The EU levied its ninth package of economic and individual sanctions on Russia following its invasion of Ukraine. The new restrictions, announced by the European Council Dec. 16, impose export controls on dual-use goods, expand sanctions on banking and broadcasting firms in Russia, set a new ban on investment in the Russian mining sector and add a "significant number" of new financial designations.
China “welcomes” the Commerce Department’s decision last week to remove 25 Chinese companies from the Unverified List but criticized the agency’s decision to add other firms to the Entity List, calling the move “economic bullying.” In a Dec. 16 statement, China’s Ministry of Commerce said the U.S. “has ignored the fact that Chinese and American companies conduct normal commercial transactions and trade exchanges, ignored the strong voices of Chinese and American industries, generalized the concept of national security” and “abused export control and other measures,” according to an unofficial translation of the statement.
Arif Ugur, a Cambridge, Massachusetts, resident, was sentenced to 33 months in prison and two years of supervised release for scheming to illegally export defense technical data to manufacturers in Turkey in violation of the Arms Export Control Act, DOJ announced Dec. 15. The technical data related to the "fraudulent manufacturing of parts and components used by the U.S. military" -- parts the Defense Department later found to be "substandard and unsuitable for use by the military."
The Office of Foreign Assets Control on Dec. 16 removed 19 entries from its Specially Designated Nationals list. The entries were sanctioned for counter-narcotics reasons and include people with entities with addresses in Mexico and Colombia. The primary goal for sanctions is behavioral change and the delisted individuals demonstrated a change in behavior and circumstances, a Treasury spokesperson said Dec. 16, adding that the delisted persons are no longer "engaged in sanctionable activities." The spokesperson also said most of the companies deleted from the SDN List are "now defunct."
A recent joint alert by the Commerce and Treasury departments has been a boon to industry and the government, and has given export control officers more leads to track down potential Russia violations, said Matthew Axelrod, Commerce’s top export enforcement official. Axelrod said the alert has been so successful that the two agencies are hoping to publish another one next year.
The U.K. adopted new financial and trade sanctions against Russia Dec. 15, barring the provision of trust services to, or for the benefit of, a designated individual or entity, and the provision of new trust services to or for the benefit of, a person connected with Russia.
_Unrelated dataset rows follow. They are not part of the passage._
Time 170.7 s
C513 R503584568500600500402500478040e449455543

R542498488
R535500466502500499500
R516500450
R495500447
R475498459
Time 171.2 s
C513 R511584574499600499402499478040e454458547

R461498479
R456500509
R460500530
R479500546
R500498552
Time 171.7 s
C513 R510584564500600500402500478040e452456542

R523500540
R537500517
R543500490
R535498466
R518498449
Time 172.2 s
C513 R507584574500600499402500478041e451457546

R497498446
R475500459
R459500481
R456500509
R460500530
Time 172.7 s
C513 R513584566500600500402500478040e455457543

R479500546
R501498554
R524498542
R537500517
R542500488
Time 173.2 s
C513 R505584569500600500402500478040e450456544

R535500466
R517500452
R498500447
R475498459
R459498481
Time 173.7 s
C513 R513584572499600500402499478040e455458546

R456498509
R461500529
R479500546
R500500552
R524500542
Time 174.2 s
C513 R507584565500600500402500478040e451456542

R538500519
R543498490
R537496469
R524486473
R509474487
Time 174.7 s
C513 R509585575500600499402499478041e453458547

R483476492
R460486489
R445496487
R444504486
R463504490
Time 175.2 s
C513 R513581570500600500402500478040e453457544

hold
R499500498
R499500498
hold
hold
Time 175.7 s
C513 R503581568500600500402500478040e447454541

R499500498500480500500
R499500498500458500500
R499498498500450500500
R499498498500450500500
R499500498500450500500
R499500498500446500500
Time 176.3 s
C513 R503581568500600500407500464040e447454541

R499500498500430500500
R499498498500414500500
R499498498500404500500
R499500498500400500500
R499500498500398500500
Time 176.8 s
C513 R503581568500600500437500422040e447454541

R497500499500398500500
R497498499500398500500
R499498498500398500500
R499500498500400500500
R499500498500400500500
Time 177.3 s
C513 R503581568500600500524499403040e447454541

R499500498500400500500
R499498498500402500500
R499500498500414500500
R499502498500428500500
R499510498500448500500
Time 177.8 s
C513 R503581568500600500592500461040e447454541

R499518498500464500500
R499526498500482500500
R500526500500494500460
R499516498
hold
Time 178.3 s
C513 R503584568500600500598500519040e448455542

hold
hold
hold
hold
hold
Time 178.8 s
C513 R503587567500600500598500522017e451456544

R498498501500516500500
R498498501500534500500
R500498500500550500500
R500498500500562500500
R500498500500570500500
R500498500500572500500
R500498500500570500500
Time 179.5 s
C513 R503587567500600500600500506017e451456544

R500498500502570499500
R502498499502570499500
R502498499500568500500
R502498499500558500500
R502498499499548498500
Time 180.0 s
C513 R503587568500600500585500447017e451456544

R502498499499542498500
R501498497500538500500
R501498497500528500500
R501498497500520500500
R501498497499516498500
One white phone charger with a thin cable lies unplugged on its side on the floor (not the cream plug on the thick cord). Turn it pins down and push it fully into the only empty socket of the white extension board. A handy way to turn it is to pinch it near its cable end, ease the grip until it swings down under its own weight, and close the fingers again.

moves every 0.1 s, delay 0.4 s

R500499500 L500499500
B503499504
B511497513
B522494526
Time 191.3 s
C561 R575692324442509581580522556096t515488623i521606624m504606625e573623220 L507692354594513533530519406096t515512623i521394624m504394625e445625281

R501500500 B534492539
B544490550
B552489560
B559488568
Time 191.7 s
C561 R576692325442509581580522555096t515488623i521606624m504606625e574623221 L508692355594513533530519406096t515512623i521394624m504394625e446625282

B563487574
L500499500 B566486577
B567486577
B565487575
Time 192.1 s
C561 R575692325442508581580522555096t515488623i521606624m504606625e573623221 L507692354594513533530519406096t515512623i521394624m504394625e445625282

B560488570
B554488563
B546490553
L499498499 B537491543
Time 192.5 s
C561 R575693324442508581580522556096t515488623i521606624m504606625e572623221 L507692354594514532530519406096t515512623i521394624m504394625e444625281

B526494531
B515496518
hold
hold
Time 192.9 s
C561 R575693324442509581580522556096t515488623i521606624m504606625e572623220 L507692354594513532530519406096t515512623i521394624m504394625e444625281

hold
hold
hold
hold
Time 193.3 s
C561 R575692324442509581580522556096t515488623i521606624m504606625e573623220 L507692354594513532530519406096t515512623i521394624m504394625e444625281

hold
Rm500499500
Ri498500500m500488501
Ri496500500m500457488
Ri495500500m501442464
The restrictions further amend existing sanctions on securities or money market instruments and loans and credit arrangements to a person linked to Russia, as well as suspend the Bank of England's duty to "make a decision in respect of a notification of third-country resolution action in respect of designated persons or persons owned or controlled by designated persons."
The Bureau of Industry and Security this week renewed the temporary denial order for Belavia Belarusian Airlines, Belarus' state-owned national airline. BIS first suspended the export privileges of the airline in June (see 2206160015), barring it from participating in transactions with items subject to the Export Administration Regulations. The agency renewed the denial order for another 180 days on Dec. 13 after finding Belavia continues to illegally operate aircraft subject to the EAR, including for flights between Russia, Belarus, Turkey and the United Arab Emirates.
The Office of Foreign Assets Control designated 18 entities related to Russia's financial services sector, according to a Dec. 15 press release. The State Department also issued a set of Russia sanctions, primarily targeting oligarch Vladimir Potanin, three members of his immediate family and his business network, the department said in a Dec. 15 press release.
The State Department is proposing to expand the definition of activities that are not exports, reexports, retransfers or temporary imports by adding two new entries, the agency said in a notice released Dec. 15. One new entry would be the “taking of defense articles outside a previously approved country by the armed forces of a foreign government” or U.N. personnel on a “deployment or training exercise,” the State Department said. The second entry would be a foreign defense item that enters the U.S. but is subsequently exported under a license, provided it has not been “modified, enhanced, upgraded, or otherwise altered or improved or had a U.S.-origin defense article integrated into it.”
The Bureau of Industry and Security added a host of Chinese and Russian entities to the Entity List, including top Chinese chipmaker Yangtze Memory Technologies Co. and leading Chinese artificial intelligence firms, the agency said in a pair of notices released Dec. 15. The new restrictions on the Chinese firms are aimed at “severely restricting” China’s ability to leverage AI, advanced computing and other commercial technologies for its military or human rights abuses, BIS Undersecretary Alan Estevez said. The agency added the Russian entities to the list after it was unable to complete end-use checks. The changes took effect Dec. 16.